Peniskarzinom

Beim Peniskarzinom handelt es sich meist um ein Plattenepithelkarzinom, welches am häufigsten an der Eichel und der Vorhaut auftritt, jedoch auch auf den Penisschaft und benachbarte Strukturen übergreifen kann. Das Peniskarzinom ist eine sehr seltene Erkrankung und betrifft üblicherweise den älteren Mann. In Deutschland erkranken jährlich etwa 800 Männer neu an einem Peniskarzinom. Der Altersgipfel liegt hierbei bei über 60 Jahren.

Als häufigste Ursache sind immer wiederkehrende Entzündungen an der Eichel und der Vorhaut meist infolge mangelnder Hygiene zu nennen - vor allem in Verbindung mit einer Vorhautverengung (Phimose). So kommt das Peniskarzinom bei in der Kindheit beschnittenen Männern sehr selten vor. Jedoch hat die Beschneidung im Erwachsenenalter keine präventive Wirkung mehr. Als weitere Ursache für ein Peniskarzinom gelten zudem Infektionen mit humanen Papillomaviren – insbesondere die Subtypen 16 und 18. Die Entwicklung eines Karzinoms verläuft häufig über Vorstufen, den Präkanzerosen, aus denen sich im Verlauf ein bösartiger Tumor entwickeln kann.

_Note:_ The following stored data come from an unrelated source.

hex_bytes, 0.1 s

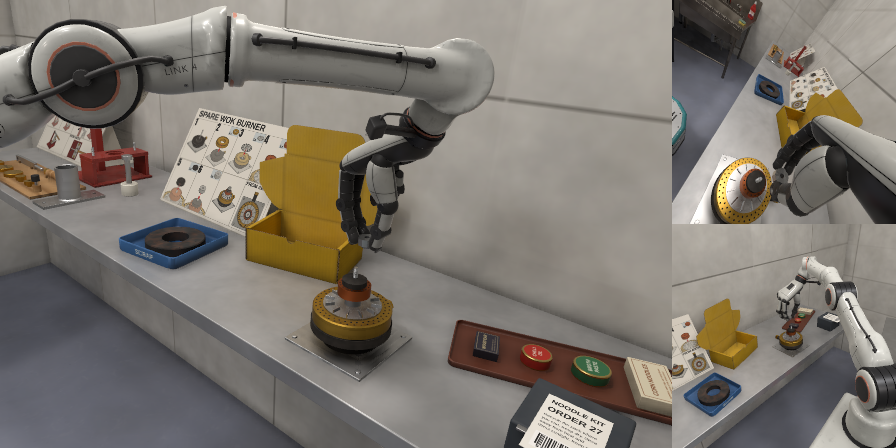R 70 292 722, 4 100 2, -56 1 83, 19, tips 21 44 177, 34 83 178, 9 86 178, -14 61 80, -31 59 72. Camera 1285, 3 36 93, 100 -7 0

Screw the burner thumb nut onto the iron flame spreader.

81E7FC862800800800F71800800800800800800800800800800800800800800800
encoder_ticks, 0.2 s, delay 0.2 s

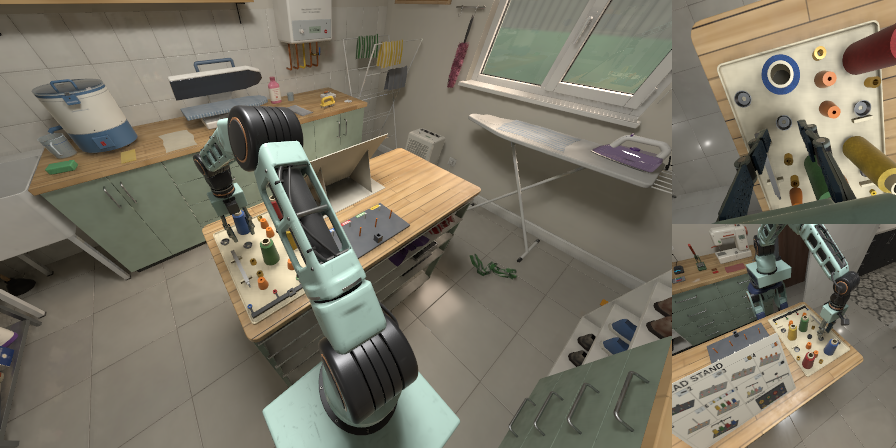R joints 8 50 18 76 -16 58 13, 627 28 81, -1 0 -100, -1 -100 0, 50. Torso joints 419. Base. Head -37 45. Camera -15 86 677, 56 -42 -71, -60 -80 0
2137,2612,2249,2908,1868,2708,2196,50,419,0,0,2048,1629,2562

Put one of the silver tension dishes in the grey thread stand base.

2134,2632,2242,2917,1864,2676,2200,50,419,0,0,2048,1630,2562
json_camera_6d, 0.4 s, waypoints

In frühen Stadien zeigen sich meist unspezifische Hautveränderungen wie Rötungen oder Beläge der Eichel und Vorhaut, die oftmals von einer Entzündung nicht zu unterscheiden sind.  Dadurch werden sie häufig übersehen oder nicht weiter beachtet. Charakteristisch sind Rötungen und knötchenartige Verhärtungen, die trotz lokaler Therapie bestehen bleiben. In späteren Stadien imponiert das Peniskarzinom als blumenkohlartiger Tumor, welcher zu Blutungen neigen kann. Oftmals sind in diesem Stadium bereits die Lymphknoten im Bereich der Leiste befallen, die durch tastbare Verhärtungen gekennzeichnet sind.